In most cases, sequencing analysis confirmed the MALDI TOF MS results, at least at a genus level. Some isolates were identified using sequencing, even if they were not identified using mass spectrometry (Table 3). However, some isolates were identified quite differently, e.g., isolate 1.4 was identified as Morganella morgani by MALDI TOF with a high score. The BLAST analysis of the sequence of isolate 1.4 was assigned to the Microbacterium genus, for which all members were Gram-positive. In this case, the result of Gram staining correlated more with the MALDI TOF identifications. The same situation was found for isolate 1.5. According to Gram staining, the isolate contained Gram-negative bacteria, which correlated with the MALDI TOF result for Pseudomonas monteilii.

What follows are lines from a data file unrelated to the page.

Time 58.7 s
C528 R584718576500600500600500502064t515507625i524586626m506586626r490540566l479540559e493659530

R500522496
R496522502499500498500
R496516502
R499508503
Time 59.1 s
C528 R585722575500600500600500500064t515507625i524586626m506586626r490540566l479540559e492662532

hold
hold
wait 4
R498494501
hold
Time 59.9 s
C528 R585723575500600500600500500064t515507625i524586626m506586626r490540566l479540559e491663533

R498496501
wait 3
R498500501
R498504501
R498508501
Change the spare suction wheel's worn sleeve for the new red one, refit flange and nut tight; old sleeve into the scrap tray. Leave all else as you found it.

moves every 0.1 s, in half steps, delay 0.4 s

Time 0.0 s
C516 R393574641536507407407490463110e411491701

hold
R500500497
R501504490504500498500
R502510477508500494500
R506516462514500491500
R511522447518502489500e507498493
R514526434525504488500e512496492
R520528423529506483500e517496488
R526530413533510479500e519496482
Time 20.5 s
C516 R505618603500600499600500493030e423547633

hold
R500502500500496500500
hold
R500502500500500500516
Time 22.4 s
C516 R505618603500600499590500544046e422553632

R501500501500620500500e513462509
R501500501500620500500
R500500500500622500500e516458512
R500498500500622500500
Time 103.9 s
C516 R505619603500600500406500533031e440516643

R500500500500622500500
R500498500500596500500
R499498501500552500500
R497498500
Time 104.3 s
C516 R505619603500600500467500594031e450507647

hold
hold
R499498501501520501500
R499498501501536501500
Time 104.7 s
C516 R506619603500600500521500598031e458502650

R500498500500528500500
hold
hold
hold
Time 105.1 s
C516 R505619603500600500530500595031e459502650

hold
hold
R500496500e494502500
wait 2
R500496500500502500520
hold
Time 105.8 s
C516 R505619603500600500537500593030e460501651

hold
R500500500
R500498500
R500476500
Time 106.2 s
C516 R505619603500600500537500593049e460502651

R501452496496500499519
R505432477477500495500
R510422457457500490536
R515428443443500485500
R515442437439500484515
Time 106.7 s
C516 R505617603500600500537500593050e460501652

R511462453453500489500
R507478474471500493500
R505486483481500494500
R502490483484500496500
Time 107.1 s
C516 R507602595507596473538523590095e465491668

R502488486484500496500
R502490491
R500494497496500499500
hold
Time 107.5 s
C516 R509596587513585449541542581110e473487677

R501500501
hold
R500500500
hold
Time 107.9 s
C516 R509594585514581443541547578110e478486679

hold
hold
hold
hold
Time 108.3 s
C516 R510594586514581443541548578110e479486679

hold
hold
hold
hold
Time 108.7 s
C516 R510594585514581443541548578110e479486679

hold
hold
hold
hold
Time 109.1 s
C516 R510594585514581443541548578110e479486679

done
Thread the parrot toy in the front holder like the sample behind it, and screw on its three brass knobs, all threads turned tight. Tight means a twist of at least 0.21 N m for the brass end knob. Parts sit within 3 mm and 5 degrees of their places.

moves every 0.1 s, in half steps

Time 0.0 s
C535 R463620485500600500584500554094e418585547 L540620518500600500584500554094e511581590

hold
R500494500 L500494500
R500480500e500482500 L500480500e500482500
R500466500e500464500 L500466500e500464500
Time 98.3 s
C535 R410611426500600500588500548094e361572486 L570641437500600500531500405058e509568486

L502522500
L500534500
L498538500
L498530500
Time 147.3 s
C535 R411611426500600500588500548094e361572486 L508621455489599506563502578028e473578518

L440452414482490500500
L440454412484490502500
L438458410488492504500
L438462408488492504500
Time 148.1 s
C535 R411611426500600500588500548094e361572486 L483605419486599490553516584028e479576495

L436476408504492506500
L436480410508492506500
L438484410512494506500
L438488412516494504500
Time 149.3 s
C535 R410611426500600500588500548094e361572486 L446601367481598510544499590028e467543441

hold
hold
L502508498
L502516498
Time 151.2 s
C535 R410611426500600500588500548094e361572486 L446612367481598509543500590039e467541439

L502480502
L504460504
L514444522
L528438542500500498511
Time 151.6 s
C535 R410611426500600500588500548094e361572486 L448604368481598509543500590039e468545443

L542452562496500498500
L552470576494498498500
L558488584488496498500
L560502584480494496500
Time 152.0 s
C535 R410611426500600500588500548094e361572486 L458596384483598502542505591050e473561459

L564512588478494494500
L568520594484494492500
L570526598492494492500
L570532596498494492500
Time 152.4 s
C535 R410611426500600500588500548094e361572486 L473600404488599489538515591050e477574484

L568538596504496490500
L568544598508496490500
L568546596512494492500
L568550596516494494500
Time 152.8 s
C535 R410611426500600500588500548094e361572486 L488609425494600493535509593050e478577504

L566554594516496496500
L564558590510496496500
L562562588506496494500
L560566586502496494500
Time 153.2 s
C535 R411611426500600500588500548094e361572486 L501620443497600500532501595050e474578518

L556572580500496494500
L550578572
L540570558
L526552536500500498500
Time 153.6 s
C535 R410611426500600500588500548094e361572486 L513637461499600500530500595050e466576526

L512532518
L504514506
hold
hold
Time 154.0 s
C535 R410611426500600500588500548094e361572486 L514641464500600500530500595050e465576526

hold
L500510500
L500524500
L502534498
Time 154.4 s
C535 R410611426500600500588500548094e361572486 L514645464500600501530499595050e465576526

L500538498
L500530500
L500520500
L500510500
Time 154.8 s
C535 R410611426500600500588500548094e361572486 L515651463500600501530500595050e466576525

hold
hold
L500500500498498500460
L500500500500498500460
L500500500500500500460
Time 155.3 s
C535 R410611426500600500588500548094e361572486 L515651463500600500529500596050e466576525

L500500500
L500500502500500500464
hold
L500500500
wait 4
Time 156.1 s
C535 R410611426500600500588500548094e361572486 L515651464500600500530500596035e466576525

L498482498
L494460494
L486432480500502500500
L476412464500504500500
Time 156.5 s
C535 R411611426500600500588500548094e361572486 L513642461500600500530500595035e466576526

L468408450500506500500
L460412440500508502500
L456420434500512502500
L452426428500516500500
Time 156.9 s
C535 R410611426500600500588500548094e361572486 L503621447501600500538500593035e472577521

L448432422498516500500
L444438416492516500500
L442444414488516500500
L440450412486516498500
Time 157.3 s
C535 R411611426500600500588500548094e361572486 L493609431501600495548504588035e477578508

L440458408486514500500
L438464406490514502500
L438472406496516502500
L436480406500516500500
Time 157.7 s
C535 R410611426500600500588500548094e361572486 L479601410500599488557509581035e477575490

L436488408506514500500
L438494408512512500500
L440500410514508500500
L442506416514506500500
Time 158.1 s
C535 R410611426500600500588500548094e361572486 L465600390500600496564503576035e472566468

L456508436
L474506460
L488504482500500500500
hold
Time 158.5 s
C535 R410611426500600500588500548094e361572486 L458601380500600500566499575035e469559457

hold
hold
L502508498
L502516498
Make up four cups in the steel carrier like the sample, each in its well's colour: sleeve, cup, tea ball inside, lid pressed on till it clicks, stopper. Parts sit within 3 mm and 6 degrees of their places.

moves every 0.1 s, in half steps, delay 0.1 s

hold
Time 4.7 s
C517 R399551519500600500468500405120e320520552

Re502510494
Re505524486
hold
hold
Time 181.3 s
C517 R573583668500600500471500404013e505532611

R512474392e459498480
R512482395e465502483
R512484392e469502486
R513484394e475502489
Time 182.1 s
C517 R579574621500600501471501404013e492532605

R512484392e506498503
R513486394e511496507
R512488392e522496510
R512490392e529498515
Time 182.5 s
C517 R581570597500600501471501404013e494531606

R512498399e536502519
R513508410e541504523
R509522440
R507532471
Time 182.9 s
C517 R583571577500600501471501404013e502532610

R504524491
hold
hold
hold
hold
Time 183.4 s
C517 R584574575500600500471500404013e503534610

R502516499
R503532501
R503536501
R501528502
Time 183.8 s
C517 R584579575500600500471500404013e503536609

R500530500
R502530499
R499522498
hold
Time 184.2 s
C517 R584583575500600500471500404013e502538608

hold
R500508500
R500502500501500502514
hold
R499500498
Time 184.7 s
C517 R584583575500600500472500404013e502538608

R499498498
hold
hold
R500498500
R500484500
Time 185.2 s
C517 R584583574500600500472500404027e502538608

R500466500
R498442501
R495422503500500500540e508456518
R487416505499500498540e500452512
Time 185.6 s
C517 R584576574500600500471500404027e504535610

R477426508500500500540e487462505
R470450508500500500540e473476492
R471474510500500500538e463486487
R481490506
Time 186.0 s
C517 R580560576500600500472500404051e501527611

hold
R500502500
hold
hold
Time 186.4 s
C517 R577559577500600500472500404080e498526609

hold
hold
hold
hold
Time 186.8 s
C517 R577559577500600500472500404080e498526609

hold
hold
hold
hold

Nevertheless, different Gram stain results are not necessarily incorrect. Even though there is a standard routine for Gram staining, there are some variables that can affect this stain, e.g., the age of the culture, the amount of decolourizer used, the time of decolorization, the type of organism (acid-fast bacteria and spores do not stain well), the thickness of the smear, and the general care of the stainer. Moreover, some bacterial species can be Gram-variable [15].
From all of the obtained isolates, 43.48% belonged to the genus Bacillus spp. (phylum Bacillota), and 34.78% belonged to the phylum Proteobacteria: Pseudomonas spp. (17.39%), Serratia spp. (13.04%), and Providencia spp. (4.35%). There were also representatives of Actinobacteria (Microbacterium spp.) and Enterobacteria (Proteus spp.) between the isolates.

4. Discussion

Although most of the mine drainage in the Central Slovakian neovolcanites had a neutral pH between 7 and 8, the pH of Horná Ves tunnel water was 5.9 on average. The concentrations of sulphates (typical for acid mine drainage) were significantly different between the sampling sites from the lowest in the Horná Ves tunnel (48 mg·L−1) to the highest in the Voznická hereditary adit (365 mg·L−1) [16].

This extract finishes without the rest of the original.